A few months back, I sent the kiddos, husband and mother-in-law off to Disney World while I babysat the dog and got some uninterrupted time to work down at the beach house. One night, after getting off the nightly check-in call with the fam, I decided to watch the movie Saving Mr. Banks, the story of how Walt Disney convinced P. L. Travers, the author of Mary Poppins, to sell him the movie rights to the book. It’s a great film.
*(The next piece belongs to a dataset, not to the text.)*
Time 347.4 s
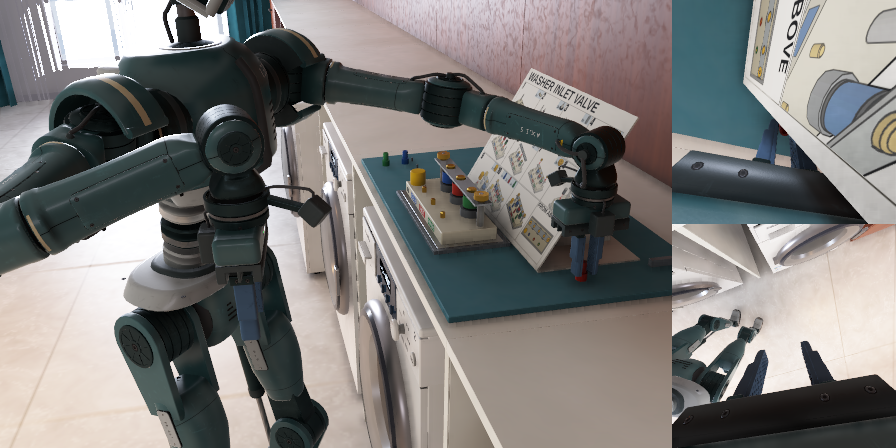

But one of the key lessons in it you might miss is the persistence of Walt in convincing Mrs. Travers to let him have the rights to make the movie version. In fact, it took him more than 20 years to convince her to do it. One of the keys to his success in convincing her was his unrelenting persistence and patience in wrangling her to stay the course. Walt actually had a ferocious temper and was stubborn as a mule. In the movie, you can see he restrained it (whether that was true or not in real life is left to be known, but I imagine it’s true given Mrs. Travers’s finicky nature and ease of finding a reason NOT to produce the movie). He worked on her relentlessly, using money as well as every psychological trick in the book – until he failed and she left Disney for her home in London. But Walt REFUSED to hear “no” and booked a flight to London, showed up at her door and delivered a final sales pitch that ultimately got her to go ahead with the film. THAT’S the definition of persistence. He didn’t call her, send her a letter or shrug it off as an impossible task. I imagine that had he not succeeded in convincing her then, he would have continued to pursue her until she gave in.
Failing, being refused and then going again has been a constant theme in my life.
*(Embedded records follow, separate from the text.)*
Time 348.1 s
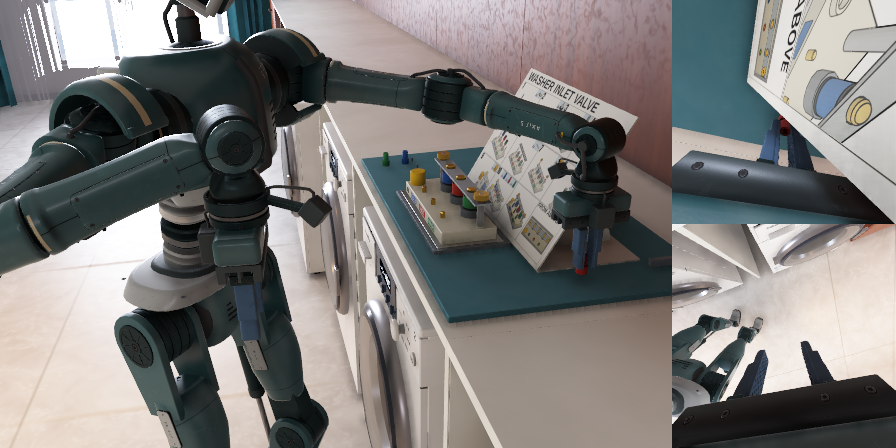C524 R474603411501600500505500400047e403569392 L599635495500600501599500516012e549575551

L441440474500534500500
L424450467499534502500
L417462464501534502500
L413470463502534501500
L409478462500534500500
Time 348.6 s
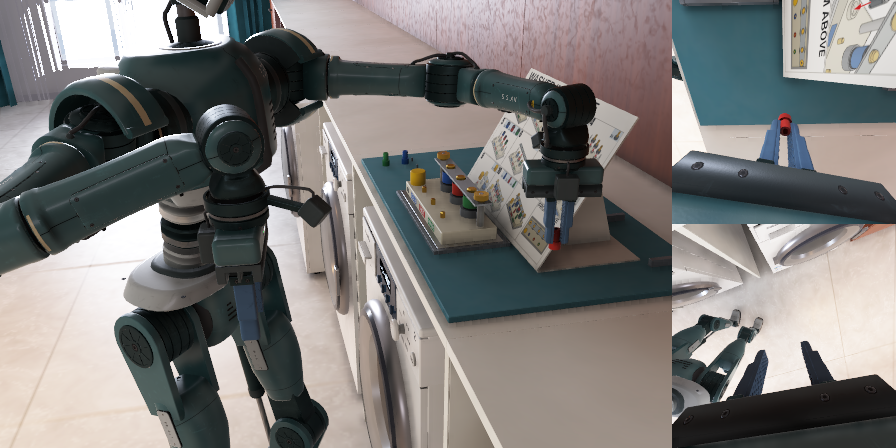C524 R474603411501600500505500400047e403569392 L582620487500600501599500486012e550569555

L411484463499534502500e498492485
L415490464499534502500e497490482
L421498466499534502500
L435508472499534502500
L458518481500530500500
I got my first job at an IT firm by showing up to a job fair for engineers, a stack of résumés in my hand, imploring the dozens of companies there to take a look at my résumé and find me a position – ANY position – so I could get into a tech company and learn the business. At the time, my entire work experience consisted of cleaning homes and working as a secretary for minimum wage at a frozen-meat marketing firm. I had no degree and hadn’t even finished high school – I was certainly NOT an ideal candidate. But I followed up again and again UNTIL I got the job at CGI Systems in the collections department, which set me on the journey to where I am today. I could cite dozens of other examples of such dogged persistence.
Very few understand this type of persistence and find it “pathetic” or “unprofessional.”
Some see it as begging and being a pest – and, I suppose, to a certain degree they’re right. But I’d rather be RICH and get the goal than polite and professional. The key thing to keep in mind is that refusal, rejection, failures and setbacks are only moments in time. They are not final. The moment of “no” passes, and the clock ticks on to another day, another week, another month, giving you another chance to try again.
As Tony Robbins often says, your past need not equal your future. From Dr. Nido Qubein, where you are only determines where you start, not where you’ll end up. All trite but true. Time moves on and we are all given the opportunity to show up again on someone’s doorstep and deliver another “sales pitch,” as Walt did in the movie.